It is difficult to keep track of all the problems that will occur should the British people vote to leave the EU since a new story appears almost every day. There will be increases in mortgage rates, in air fares, in mobile roaming charges, a bonfire of workers’ rights, cuts in R&D funding, European Health Insurance Cards will be void, and there will be problems on the Irish border.

They leave one wondering how the UK ever survived as an independent country, or how independent countries elsewhere in the world manage to cope. These notes examine a small sample of these stories to frighten the votes, some of them extending back a few years.

1. Leaving the EU would mean the break-up of the United Kingdom

William Hague, the former Foreign Secretary has joined EU enthusiasts in arguing that a vote for Brexit will mean the break-up of the United Kingdom. Their argument depends on a string of contingencies: that a majority of Scots will vote to remain while the majority of English voters choose to leave, that they will then have an irresistible argument for another referendum, that the UK government will not be able to resist, and that in this second referendum they will reverse the vote of the first, and decide to leave.

An answer in a letter to the Daily Telegraph, 24 Dec 2015:

SIR – William Hague’s assertion that Brexit would lead to the break-up of the United Kingdom is as illogical as it is scaremongering. It is not Government policy to offer a

second independence referendum to Scotland.

If the UK leaves the EU, Scotland would actually be less likely to leave the UK for three reasons.

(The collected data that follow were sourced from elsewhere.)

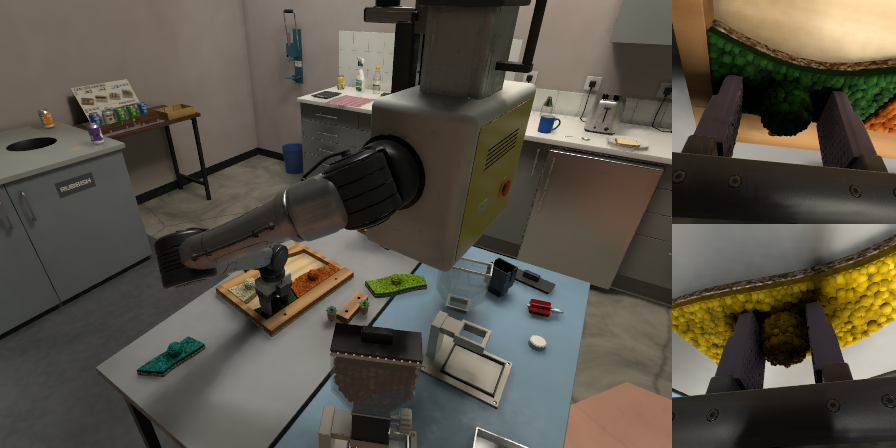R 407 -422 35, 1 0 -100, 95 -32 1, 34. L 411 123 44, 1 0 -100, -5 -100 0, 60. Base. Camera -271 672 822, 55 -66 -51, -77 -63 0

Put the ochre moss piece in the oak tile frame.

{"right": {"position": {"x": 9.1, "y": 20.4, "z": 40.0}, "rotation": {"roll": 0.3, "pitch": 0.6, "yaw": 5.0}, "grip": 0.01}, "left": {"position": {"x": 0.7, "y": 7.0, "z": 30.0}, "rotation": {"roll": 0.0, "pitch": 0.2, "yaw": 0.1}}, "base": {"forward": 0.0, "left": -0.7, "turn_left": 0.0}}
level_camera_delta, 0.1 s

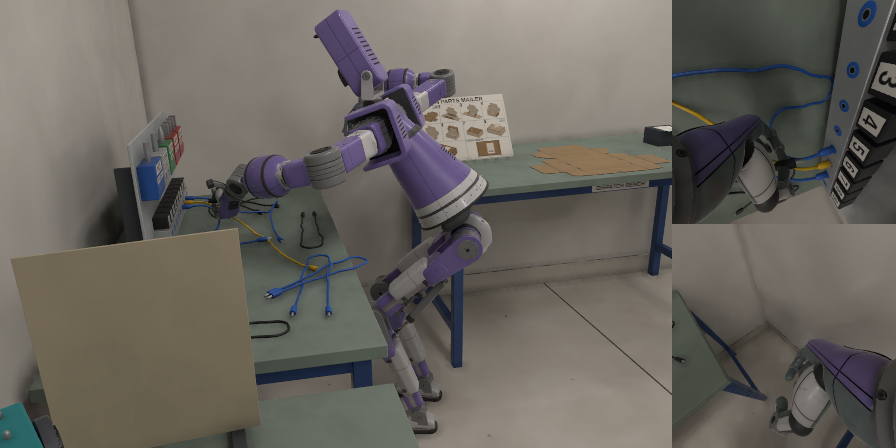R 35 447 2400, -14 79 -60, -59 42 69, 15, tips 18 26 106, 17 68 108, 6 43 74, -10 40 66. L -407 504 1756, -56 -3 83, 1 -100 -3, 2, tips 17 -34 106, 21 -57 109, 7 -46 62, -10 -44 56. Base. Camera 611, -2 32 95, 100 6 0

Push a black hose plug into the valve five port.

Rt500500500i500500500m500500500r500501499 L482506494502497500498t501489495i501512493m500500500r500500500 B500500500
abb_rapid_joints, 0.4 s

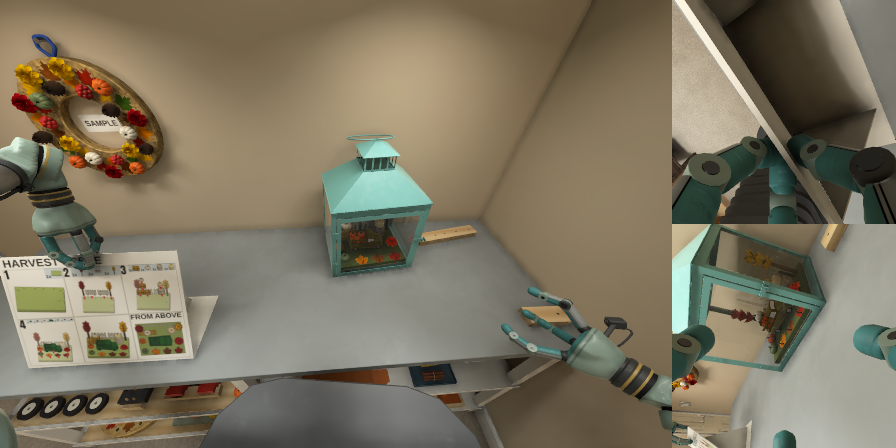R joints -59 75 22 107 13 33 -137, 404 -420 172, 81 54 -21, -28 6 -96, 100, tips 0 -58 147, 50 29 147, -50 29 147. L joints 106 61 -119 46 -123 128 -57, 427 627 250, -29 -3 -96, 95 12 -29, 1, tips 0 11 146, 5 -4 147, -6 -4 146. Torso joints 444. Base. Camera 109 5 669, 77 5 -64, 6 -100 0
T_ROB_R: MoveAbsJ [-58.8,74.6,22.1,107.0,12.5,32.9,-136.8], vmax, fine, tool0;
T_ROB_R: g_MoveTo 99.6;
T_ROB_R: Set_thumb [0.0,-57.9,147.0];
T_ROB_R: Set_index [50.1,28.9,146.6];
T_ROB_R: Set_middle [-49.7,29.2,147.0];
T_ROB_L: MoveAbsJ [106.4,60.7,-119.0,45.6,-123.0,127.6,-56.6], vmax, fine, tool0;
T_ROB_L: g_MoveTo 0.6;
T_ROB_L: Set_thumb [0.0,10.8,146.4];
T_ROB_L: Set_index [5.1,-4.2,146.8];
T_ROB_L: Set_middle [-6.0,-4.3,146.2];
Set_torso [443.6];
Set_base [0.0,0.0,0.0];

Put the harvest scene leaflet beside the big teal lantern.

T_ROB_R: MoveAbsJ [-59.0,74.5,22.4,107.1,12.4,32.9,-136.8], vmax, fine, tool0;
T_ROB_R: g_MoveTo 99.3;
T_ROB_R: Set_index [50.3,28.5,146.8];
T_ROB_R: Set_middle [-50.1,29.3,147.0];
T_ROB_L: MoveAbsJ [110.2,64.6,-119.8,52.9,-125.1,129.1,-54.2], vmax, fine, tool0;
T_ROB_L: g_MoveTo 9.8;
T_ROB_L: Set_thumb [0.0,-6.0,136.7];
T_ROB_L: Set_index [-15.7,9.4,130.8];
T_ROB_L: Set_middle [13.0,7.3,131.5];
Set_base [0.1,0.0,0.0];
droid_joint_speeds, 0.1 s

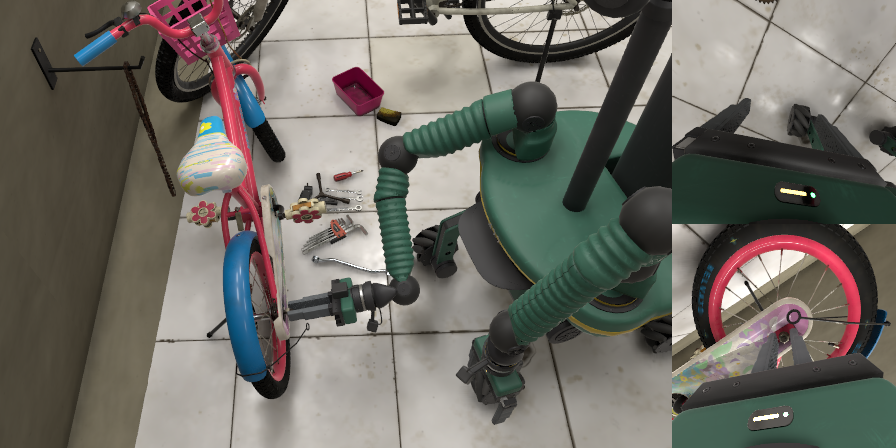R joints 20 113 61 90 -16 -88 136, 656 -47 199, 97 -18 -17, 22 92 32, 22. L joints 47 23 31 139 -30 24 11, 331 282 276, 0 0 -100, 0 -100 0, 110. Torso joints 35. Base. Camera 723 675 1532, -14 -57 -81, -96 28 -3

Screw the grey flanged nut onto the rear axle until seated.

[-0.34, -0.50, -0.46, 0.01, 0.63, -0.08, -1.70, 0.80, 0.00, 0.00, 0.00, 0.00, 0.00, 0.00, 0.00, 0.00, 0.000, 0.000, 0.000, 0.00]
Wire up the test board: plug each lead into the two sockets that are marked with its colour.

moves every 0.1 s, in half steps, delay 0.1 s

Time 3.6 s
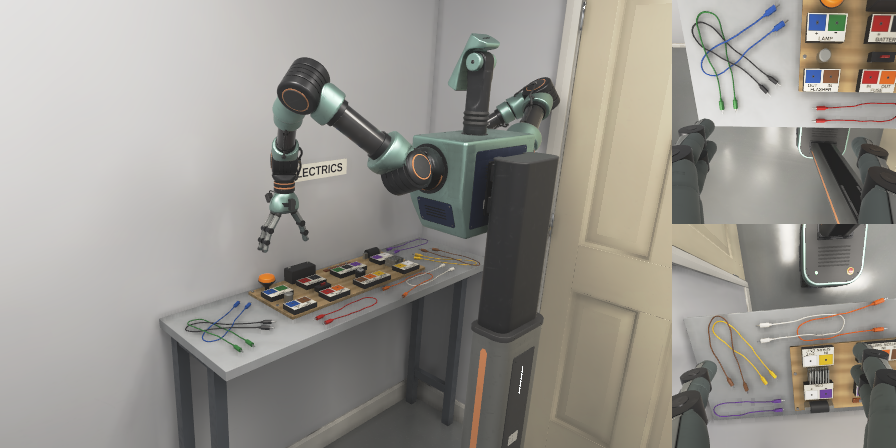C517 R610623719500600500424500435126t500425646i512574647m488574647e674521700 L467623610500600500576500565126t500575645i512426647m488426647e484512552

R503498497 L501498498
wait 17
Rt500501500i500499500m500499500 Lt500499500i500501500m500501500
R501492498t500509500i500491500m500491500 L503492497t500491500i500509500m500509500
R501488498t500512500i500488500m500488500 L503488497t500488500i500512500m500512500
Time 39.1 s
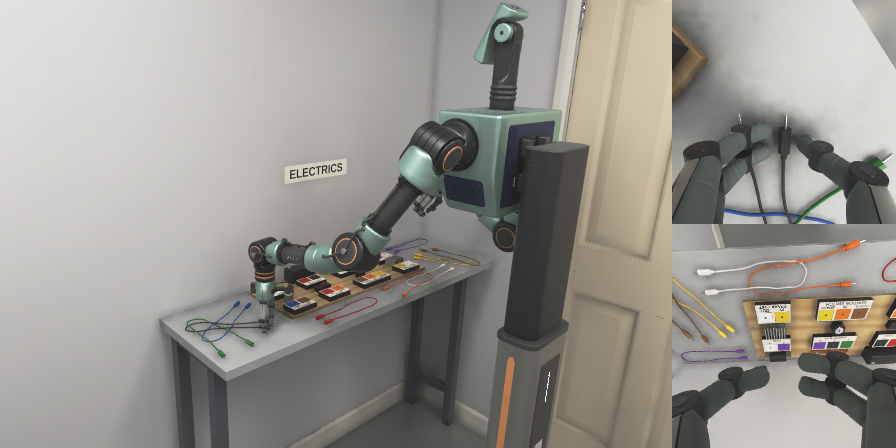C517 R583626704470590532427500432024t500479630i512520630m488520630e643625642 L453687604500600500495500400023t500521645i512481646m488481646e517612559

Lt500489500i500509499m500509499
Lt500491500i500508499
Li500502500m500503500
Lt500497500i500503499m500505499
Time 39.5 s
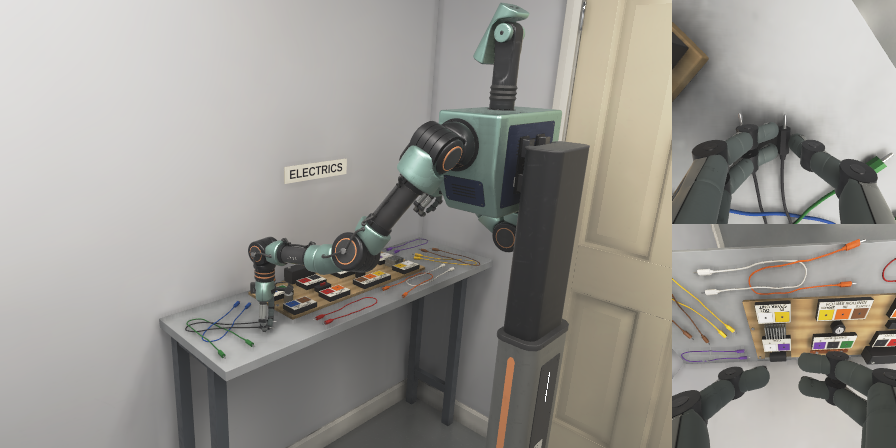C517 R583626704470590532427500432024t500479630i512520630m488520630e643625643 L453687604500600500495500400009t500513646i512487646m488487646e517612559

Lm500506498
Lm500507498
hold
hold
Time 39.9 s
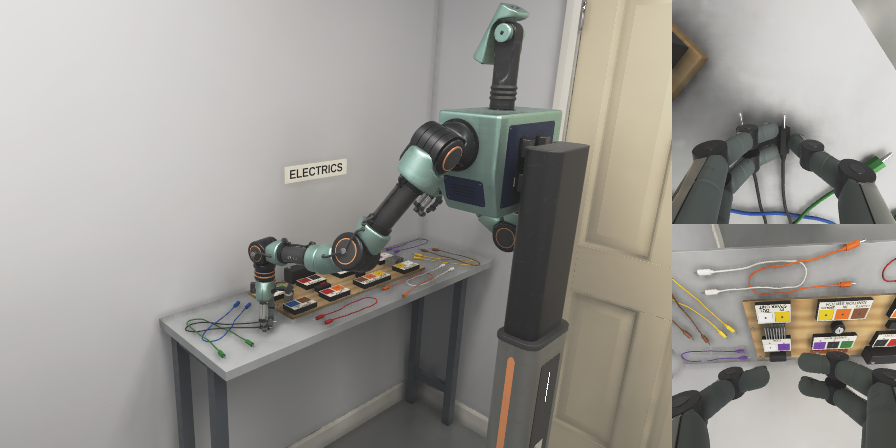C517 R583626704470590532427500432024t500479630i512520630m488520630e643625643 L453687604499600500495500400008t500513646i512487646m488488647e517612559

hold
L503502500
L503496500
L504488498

First, as part of Brexit, major powers of great relevance to Scotland – such as farming, fishing, trade and environment – would be returned to the UK and could then be further devolved to Scotland.

Secondly, Scotland could not be sure it would be allowed back in the EU alone. Even if let in, after Turkey and Serbia’s accession in, say, 2025, it would be forced to adopt the euro and lose the rebate.

Thirdly, an independent Scotland would be born bankrupt. Oil prices are $36 a barrel now, while Scottish National Party economics relied on a figure of $100, and 65,000 jobs have been lost in the Aberdeen area recently. It would also lose £1,700 per head in UK public spending.

The Scots are canny and are more Eurosceptic than is often claimed; a third of the SNP is pro-Brexit and the only area of the UK to vote against joining the European Economic Community in 1975 was the Highlands and Islands.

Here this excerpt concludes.